3. The attempt at a solution

So if all the $p_i$ are small, in comparison to $n$, then I believe I can approximate this to a Poisson RV (that is where the exp comes in). (Correct?) So, first I can write the prob that no trial occurs more than once as $$p_1 (1-p_1)^{n-1} p_2 (1-p_2)^{n-1}...p_k (1-p_k)^{n-1} \cdot k! = k!\,\prod_{i=1}^{k} p_i (1-p_i)^{n-1}$$ I am not really sure where to go from here. I am guessing at some stage, I will need to take the limit that as n tends to infinity, something tends to $e$ Thanks.

2. Dec 7, 2012

### Ray Vickson

There is something wrong with the wording of the question. If k is fixed and n gets large the conditions are impossible to meet. For example, if k = 3 and n = 1000 we cannot have all of the three outcomes appearing <= 1 time. Furthermore, the three p_i cannot all be small (although, of course, they can be small compared to n). For the event {all are <= 1 in n trials} I think you need either n being <= k or else you need to have k and n growing large together. Finally, did the question say anything about what "approximately" means?

Last edited: Dec 7, 2012
3. Dec 8, 2012

### CAF123

The question didn't give any more details - what I wrote is exactly as it was. Now that I think about it, then if we don't assume $n \leq k$ then the condition of the trial outcomes cannot be satisfied. Perhaps the question wanted me to realise this? (I.e make a realistic assumption)

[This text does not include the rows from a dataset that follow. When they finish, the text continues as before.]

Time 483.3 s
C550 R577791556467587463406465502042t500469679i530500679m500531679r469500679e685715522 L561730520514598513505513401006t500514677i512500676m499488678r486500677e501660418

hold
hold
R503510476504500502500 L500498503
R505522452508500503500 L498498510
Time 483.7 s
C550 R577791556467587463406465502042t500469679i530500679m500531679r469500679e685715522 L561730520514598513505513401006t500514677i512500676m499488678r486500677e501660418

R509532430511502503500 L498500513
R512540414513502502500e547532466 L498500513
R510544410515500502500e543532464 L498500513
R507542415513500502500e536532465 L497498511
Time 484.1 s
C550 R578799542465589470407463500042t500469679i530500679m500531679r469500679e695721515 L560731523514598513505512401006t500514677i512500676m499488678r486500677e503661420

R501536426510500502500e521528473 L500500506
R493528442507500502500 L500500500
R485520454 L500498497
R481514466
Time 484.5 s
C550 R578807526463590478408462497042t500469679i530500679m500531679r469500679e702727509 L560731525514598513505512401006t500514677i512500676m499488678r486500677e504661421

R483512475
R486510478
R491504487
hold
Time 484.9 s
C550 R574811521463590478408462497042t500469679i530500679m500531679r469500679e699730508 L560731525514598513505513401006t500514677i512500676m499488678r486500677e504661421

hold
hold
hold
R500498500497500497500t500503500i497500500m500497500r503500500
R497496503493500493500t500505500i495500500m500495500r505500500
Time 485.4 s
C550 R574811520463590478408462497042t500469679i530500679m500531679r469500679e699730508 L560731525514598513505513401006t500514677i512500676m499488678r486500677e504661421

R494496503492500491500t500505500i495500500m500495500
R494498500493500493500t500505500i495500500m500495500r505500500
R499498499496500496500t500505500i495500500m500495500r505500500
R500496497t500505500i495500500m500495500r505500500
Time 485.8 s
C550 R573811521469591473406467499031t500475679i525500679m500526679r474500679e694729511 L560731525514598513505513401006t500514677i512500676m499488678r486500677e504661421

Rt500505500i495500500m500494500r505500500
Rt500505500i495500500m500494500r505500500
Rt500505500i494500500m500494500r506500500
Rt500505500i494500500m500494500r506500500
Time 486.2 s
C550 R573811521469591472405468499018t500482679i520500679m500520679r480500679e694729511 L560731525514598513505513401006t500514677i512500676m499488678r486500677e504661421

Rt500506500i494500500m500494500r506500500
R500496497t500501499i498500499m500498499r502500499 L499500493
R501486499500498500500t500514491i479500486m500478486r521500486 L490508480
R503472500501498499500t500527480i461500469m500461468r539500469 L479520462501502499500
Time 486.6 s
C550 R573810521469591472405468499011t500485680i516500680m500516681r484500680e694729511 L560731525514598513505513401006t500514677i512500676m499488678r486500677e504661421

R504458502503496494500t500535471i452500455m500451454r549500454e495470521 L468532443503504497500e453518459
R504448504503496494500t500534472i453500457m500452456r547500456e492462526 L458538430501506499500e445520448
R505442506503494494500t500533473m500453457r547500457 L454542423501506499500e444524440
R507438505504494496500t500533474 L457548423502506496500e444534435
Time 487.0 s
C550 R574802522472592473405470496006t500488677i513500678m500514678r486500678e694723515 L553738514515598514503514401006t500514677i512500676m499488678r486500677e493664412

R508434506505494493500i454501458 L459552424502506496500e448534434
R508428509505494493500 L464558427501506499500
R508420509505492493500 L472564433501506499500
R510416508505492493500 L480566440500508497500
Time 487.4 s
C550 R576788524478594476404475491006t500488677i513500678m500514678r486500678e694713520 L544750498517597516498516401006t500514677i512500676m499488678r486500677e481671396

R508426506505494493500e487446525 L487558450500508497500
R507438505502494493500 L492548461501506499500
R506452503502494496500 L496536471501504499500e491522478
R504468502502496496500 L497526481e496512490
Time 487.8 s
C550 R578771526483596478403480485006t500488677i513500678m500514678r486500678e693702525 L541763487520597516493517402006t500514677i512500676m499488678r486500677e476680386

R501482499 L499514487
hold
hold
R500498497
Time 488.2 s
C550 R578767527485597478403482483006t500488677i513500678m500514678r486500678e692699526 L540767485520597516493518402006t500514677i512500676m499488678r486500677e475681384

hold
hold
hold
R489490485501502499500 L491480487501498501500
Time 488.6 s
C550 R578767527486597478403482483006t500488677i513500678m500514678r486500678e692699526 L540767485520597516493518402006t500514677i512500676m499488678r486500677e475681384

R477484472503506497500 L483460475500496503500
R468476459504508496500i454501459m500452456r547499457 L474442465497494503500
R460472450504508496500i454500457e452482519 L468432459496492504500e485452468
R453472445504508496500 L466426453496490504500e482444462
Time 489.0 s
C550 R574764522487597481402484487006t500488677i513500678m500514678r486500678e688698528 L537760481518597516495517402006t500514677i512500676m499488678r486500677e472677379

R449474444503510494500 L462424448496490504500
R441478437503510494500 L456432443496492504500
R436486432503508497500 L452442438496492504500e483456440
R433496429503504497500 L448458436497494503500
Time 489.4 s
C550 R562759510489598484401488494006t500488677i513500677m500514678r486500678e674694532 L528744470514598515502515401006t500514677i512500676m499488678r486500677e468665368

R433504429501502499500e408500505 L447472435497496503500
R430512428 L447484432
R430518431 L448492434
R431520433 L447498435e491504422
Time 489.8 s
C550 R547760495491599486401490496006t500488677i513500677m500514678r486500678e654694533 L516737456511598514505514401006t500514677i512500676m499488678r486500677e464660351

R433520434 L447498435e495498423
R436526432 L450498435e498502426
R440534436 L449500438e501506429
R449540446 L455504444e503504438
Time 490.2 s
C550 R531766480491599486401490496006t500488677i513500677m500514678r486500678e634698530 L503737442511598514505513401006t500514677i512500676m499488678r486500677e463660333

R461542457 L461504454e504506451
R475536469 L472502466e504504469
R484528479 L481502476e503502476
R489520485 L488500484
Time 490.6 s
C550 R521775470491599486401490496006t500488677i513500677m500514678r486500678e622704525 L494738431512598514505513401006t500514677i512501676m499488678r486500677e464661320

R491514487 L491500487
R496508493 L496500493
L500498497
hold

In terms of the approximation, I think it means approximate to Poisson (again, I may need an assumption here than the question means that $n$ tends to infinity). The question did not explicitly state anything. The only other approximations I have come across is that the sum of Bernouilli →standard normal. (or binomial as n gets large →normal)

4. Dec 8, 2012

### Ray Vickson

I know what they want you to use an Poisson approximation; that was not the issue. The issue is: do they want an asymptotic approximation, in the sense that a(n) is approximately b(n) for large n if $lim_{n \to \infty} a(n)/b(n) = 1$, or do they want a pointwise approximation, so that a(n) is approximately b(n) for large n if $|a(n) - b(n) | < \epsilon$ for small ε and large n? Or, did they not say? (Without some notion of approximation, nothing prevents me from claiming that √2 is approximately 1.)

5. Dec 8, 2012

### CAF123

We haven't really defined anything in a truly rigorous way yet (i haven't heard of an asymptotic or pointwise approx). I suppose by approximation, they want something like as n tends to infinity and as long as the p_i are small, something tends to exp. The course I am doing is the very first introductory course in Probability, so that might give you an idea of what level I am at, if you are happy to help out. Thanks!

6. Dec 8, 2012

### Ray Vickson

Asymptotic approximation means exactly what I wrote: $$a(n) \sim b(n) \text{ if } a(n)/b(n) \rightarrow 0 \text{ as } n \rightarrow \infty.$$
A familiar example is Stirling's formula for approximating n! when n is large:
$$n! \sim \sqrt{2 \pi} n^{n}\sqrt{n} e^{-n}.$$ The _absolute_ errors can be large, but the _relative_ (percentage) errors go to zero. For example, 20! ≈ 2.43290e(18), while Stirling's formula gives 2.42279e(18). The absolute error (20! - Stirling) is large: error ≈ 1.01152e(16), while the relative error (20! - Stirling)/Stirling = 0.00412 = 0.412% is small.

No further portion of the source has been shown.